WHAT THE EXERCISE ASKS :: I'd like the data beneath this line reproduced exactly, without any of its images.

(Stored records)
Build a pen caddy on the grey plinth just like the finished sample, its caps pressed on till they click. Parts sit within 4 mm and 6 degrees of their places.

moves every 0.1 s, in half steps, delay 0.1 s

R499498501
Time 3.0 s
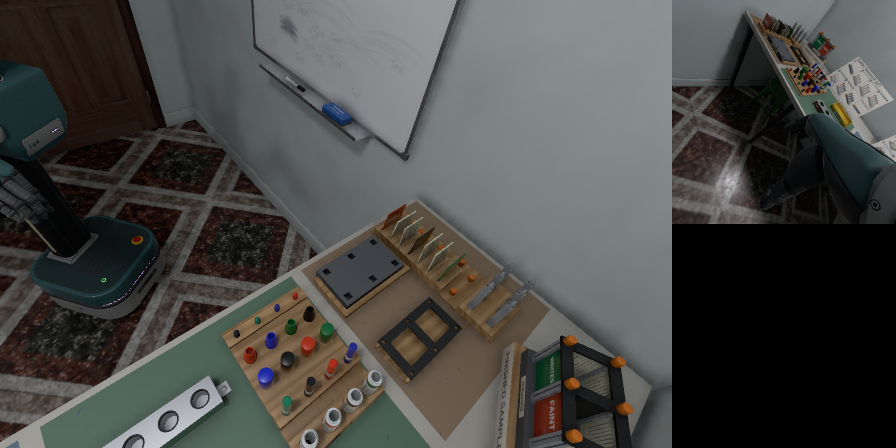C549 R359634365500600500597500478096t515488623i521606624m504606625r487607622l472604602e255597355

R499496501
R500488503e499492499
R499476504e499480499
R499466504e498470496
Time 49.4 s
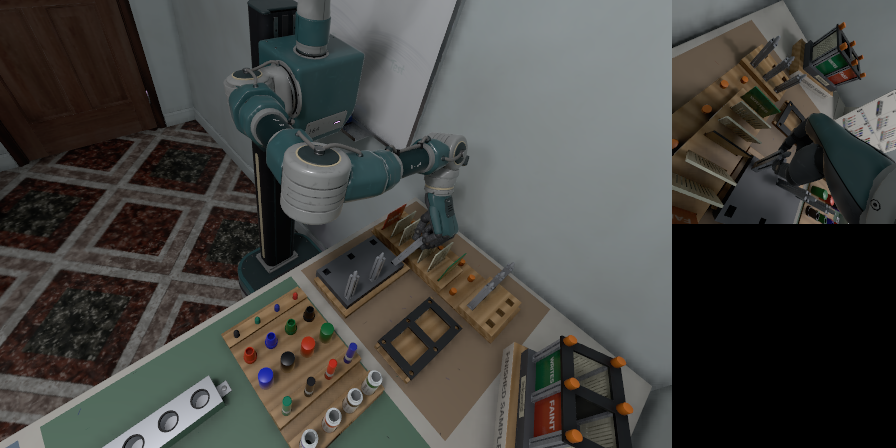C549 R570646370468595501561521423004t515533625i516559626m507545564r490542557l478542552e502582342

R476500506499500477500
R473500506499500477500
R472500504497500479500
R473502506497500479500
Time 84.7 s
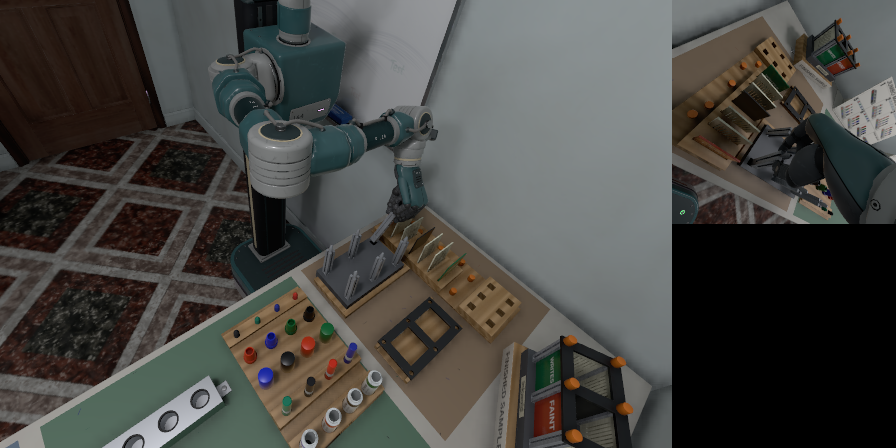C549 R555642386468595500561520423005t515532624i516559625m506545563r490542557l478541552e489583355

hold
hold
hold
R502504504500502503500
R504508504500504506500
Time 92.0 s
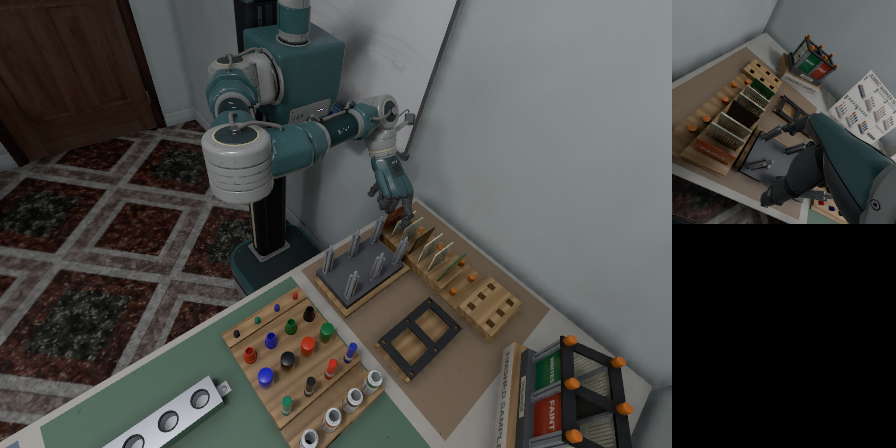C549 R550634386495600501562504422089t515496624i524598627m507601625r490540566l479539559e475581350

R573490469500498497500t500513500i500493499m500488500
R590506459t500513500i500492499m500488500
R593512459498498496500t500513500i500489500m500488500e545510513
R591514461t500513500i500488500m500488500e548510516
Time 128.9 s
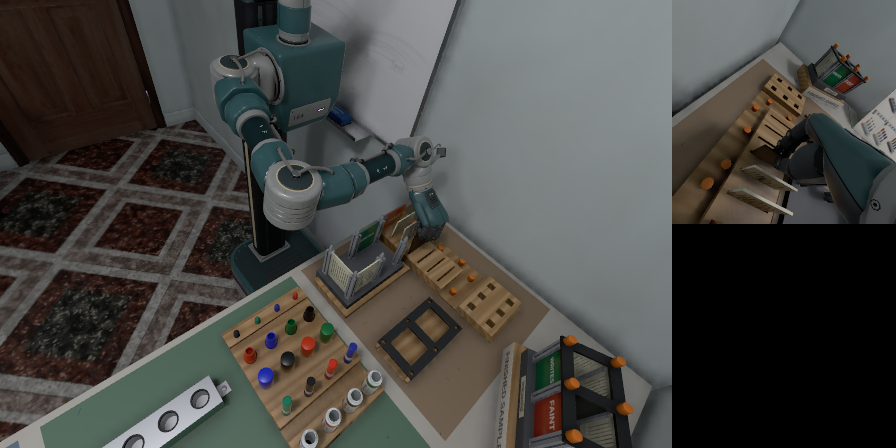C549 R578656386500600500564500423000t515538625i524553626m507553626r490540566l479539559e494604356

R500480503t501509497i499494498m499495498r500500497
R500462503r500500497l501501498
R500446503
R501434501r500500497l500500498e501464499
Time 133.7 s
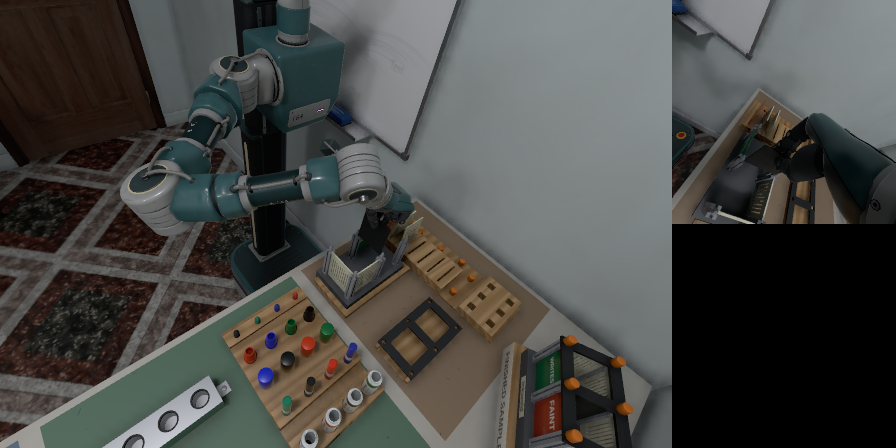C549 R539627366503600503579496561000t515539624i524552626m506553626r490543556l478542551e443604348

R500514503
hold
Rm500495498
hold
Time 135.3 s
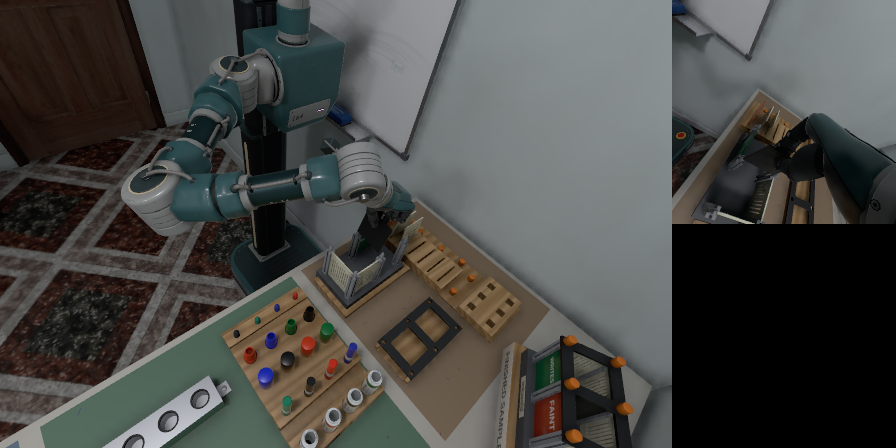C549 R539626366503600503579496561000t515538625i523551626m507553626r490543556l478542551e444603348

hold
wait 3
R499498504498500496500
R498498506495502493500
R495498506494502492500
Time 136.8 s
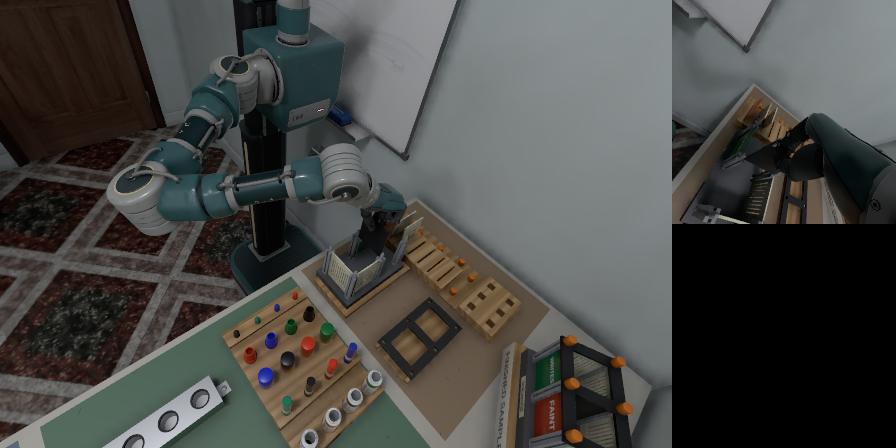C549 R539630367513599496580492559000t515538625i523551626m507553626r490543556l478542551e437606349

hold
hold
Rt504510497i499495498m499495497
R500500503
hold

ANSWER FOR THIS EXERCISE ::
Build a pen caddy on the grey plinth just like the finished sample, its caps pressed on till they click. Parts sit within 4 mm and 6 degrees of their places.

moves every 0.1 s, in half steps, delay 0.1 s

R499498501
Time 3.0 s
C549 R359634365500600500597500478096t515488623i521606624m504606625r487607622l472604602e255597355

R499496501
R500488503e499492499
R499476504e499480499
R499466504e498470496
Time 49.4 s
C549 R570646370468595501561521423004t515533625i516559626m507545564r490542557l478542552e502582342

R476500506499500477500
R473500506499500477500
R472500504497500479500
R473502506497500479500
Time 84.7 s
C549 R555642386468595500561520423005t515532624i516559625m506545563r490542557l478541552e489583355

hold
hold
hold
R502504504500502503500
R504508504500504506500
Time 92.0 s
C549 R550634386495600501562504422089t515496624i524598627m507601625r490540566l479539559e475581350

R573490469500498497500t500513500i500493499m500488500
R590506459t500513500i500492499m500488500
R593512459498498496500t500513500i500489500m500488500e545510513
R591514461t500513500i500488500m500488500e548510516
Time 128.9 s
C549 R578656386500600500564500423000t515538625i524553626m507553626r490540566l479539559e494604356

R500480503t501509497i499494498m499495498r500500497
R500462503r500500497l501501498
R500446503
R501434501r500500497l500500498e501464499
Time 133.7 s
C549 R539627366503600503579496561000t515539624i524552626m506553626r490543556l478542551e443604348

R500514503
hold
Rm500495498
hold
Time 135.3 s
C549 R539626366503600503579496561000t515538625i523551626m507553626r490543556l478542551e444603348

hold
wait 3
R499498504498500496500
R498498506495502493500
R495498506494502492500
Time 136.8 s
C549 R539630367513599496580492559000t515538625i523551626m507553626r490543556l478542551e437606349

hold
hold
Rt504510497i499495498m499495497
R500500503
hold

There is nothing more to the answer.